Tuesday, January 25, 2011

Autistic & Unreliable Narrators, Day 2: Curious Incident of The Dog in the Nighttime

Yesterday's post was about a heavy-handed Asperger's narrator. Want to read a good exploration of autism? In The Curious Incident of the Dog in the Night-Time the main character just happens to be autistic. Unlike Mockingbird's main character, there's a plot beyond the autism aspect.

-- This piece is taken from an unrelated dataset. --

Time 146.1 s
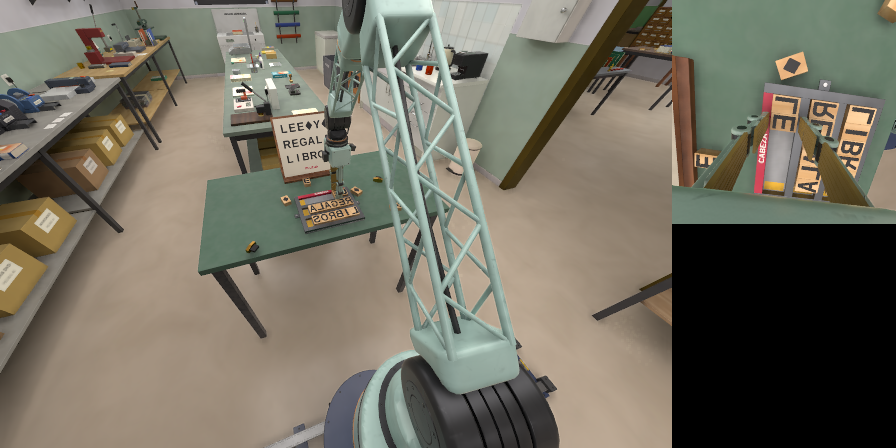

Of course, through his autism, Christopher John Francis Boone - Curious Incident's protagonist - sees the world differently. Emotions confuse him so he still buys wholeheartedly into his father's lies, even at age 15. The dead neighbor's dog is an injustice in his highly logical world (the chapters are numbered in chronological prime numbers because he likes math). But because he loves Sherlock Holmes, Christopher wants to solve a mystery: why did the neighbor's dog die? Because the book starts as a mystery with an unusual narrator (and it is now said that Sherlock Holmes himself would be diagnosed with a form of high-functioning autism), it is wonderful. The author isn't trying to make a point about autism. His autistic narrator has a journey to explore. His youth and sheltered world-view make that journey unique. Curious Incident is an unusual hybrid: coming-of-age mystery. And it is highly recommended.